Having started with a 30,000 free print run and the intention of increasing it very gradually, they have already gone up to 55,000 for today's free edition, demand has been so high, Horrocks adds.

Meanwhile, Dodson is similarly aware of the scrutiny. He asks how the decision has been received down South, and clearly has a response ready for any imaginable criticism of the scheme.

"People have said it's a brave move," he says, "but to me it would have been braver just to sit there and do nothing.

"When I took on this job [in September last year] I spoke to everyone in charge and said: ‘Do you want to just manage decline or do you want to take control of your destiny?'"

The great MEN giveaway
WORD ON THE STREET

Outside the MEN office on the corner of Deansgate and Dalton Street, chummy vendor Leonard is working up a sweat, energetically patrolling the whole of his patch — although it may also be to do with the fact that his bright yellow "free MEN" sweater is a bit warm for the sunny day.

"It's going really well," he says, "we need more papers."

As he flourishes copies at passers-by, there are a few refusals to his offer, but the majority take one — most of them the young, besuited professionals the paper is trying to reach. A pair of middle-aged women even take several each.

"Oh, I know you still have to pay for it outside the centre," says one, who says she lives in Pendlebury, Greater Manchester. "I'm taking copies for my neighbours as well. I think it's great, although I don't understand why they're doing it. How long is it going to go on for?"

Circulation director Julie Tattersall, who is accompanying Press Gazette on this jaunt around the city centre, is not happy with that one. "Don't use that!" she jokes, scouting for better prospects. The issue of cannibalisation is definitely one that is being watched closely, but, as Horrocks has not ruled out the idea of going completely free one day, it's not enough of a worry to halt the experiment.

Further interviews reveal that the majority of those who pick it up did not read the paper before — "just never had time," says one, a 20-something bank worker, expressing a view repeated by several others.

"I've been reading it every day since it went free, though, and I like it," adds another. "It's good for the business side of things, more locally relevant than the Metro." And even the newsagents have been placated, receiving payments for stocking the free copies.
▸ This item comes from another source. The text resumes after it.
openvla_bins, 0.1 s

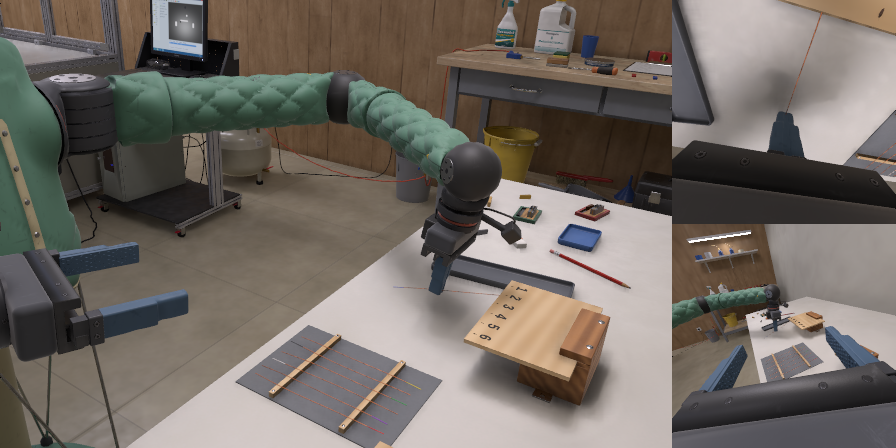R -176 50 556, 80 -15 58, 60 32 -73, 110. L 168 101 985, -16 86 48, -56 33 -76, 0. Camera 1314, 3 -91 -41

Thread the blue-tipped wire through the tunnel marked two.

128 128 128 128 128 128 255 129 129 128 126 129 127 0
Imran Patel, round the corner from the MEN office, has obviously been "incentivised" by the move, working hard to hand a copy out to every customer. "They are coming in every day and saying: ‘Is it still free? Is it still free?'" he says.
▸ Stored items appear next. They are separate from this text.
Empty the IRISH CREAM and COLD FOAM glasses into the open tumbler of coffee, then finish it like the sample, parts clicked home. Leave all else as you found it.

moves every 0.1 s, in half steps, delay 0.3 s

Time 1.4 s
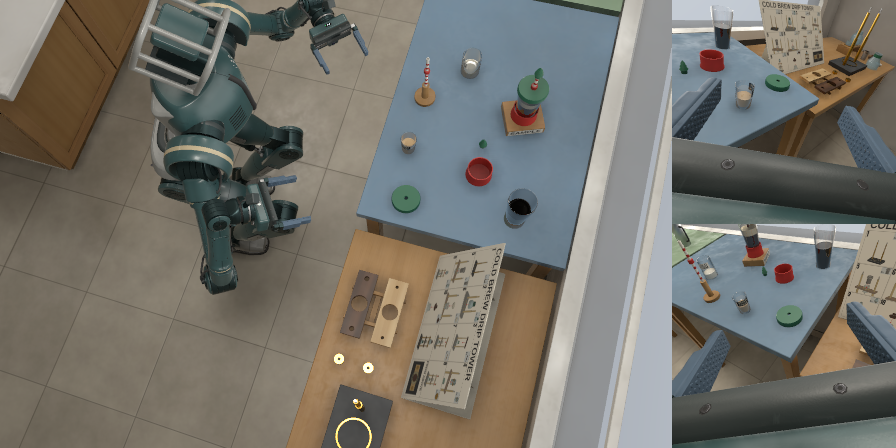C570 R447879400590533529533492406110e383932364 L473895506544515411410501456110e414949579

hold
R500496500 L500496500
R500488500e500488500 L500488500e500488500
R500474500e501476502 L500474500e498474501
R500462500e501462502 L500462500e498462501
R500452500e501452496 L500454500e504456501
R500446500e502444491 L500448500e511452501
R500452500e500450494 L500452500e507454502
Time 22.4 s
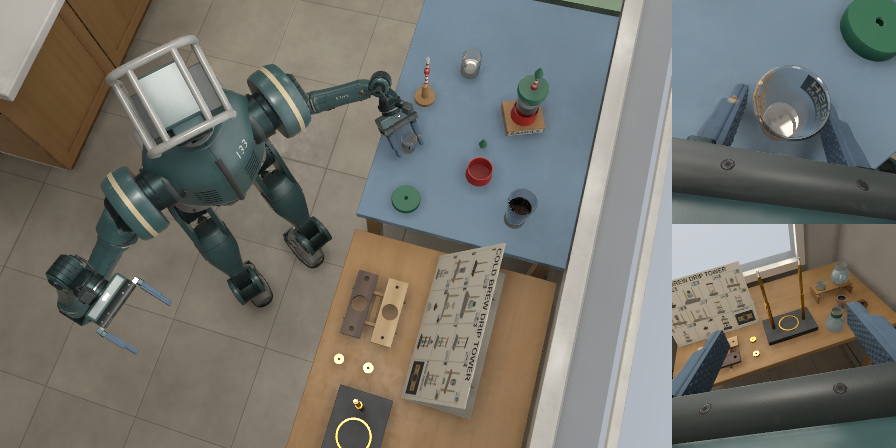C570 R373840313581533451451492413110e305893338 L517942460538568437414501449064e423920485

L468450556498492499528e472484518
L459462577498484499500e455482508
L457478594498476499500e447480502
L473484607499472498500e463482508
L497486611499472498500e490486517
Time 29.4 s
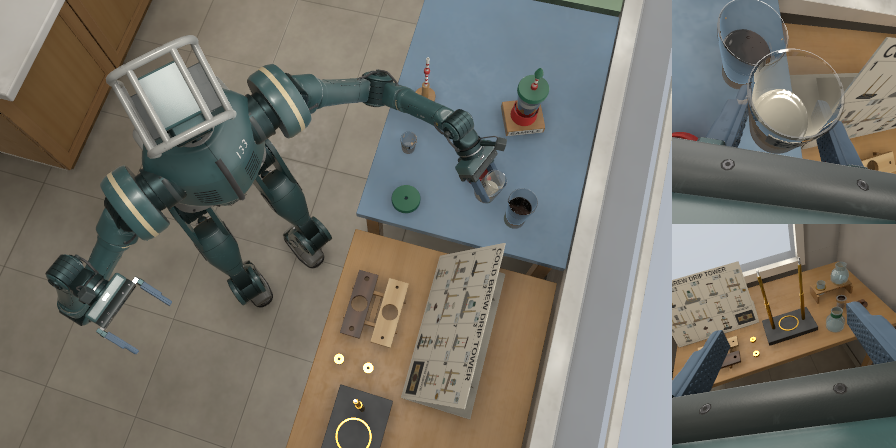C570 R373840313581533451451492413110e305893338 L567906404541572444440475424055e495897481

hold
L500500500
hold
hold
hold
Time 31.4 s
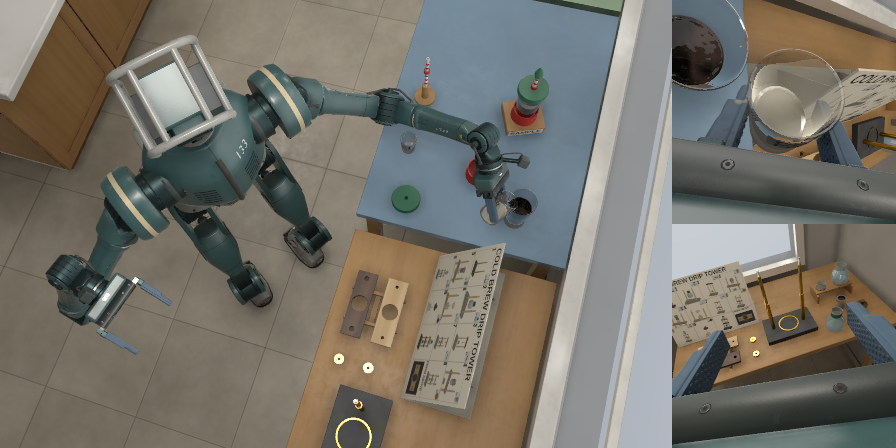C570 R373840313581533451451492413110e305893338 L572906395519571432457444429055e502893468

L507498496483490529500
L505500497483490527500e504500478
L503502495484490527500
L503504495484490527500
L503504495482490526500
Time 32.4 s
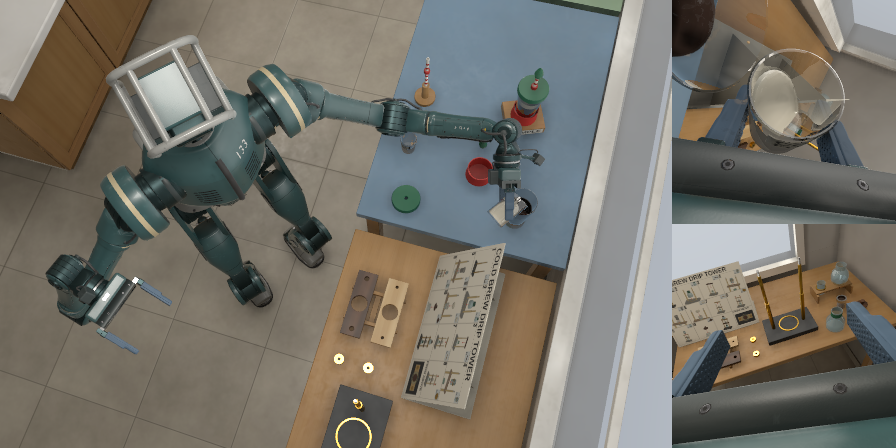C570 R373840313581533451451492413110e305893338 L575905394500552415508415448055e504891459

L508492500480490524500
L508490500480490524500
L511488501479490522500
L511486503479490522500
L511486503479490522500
But what about the customers who are still shelling out for their paper? Further out of the city, in Rusholme, the second edition of the paper is waiting, still tagged at 35p.

"Do you know you can get free copies of this in the city centre?" I ask the girl at the checkout in one garage. "Are you not getting people asking why they can't get it free?"
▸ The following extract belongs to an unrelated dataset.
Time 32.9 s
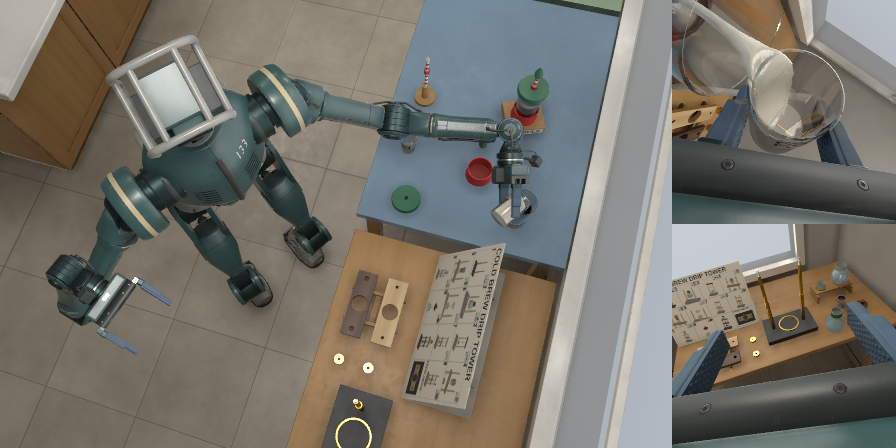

"Er, no," she replies, uninterestedly, seemingly entirely unaware of the change.

Further down the road, at an independent newsagent, there is a stack of copies on the counter.

"Can you not get these free here, then?" I ask the newsagent, innocently. He shrugs.

"Because you can get them free in the town centre, you know."

Wordlessly, he picks up a copy of the paper and hands it to me, clearly unimpressed by my unwillingness to hand over the loose change.

I take my sixth copy of the MEN of the day, stuff it into my overflowing bag, and shuffle shamefacedly out of the shop. The whole of the UK media may be watching, but to him it's a fuss over nothing. For now at least, it looks like Horrocks' complaints line will stay silent.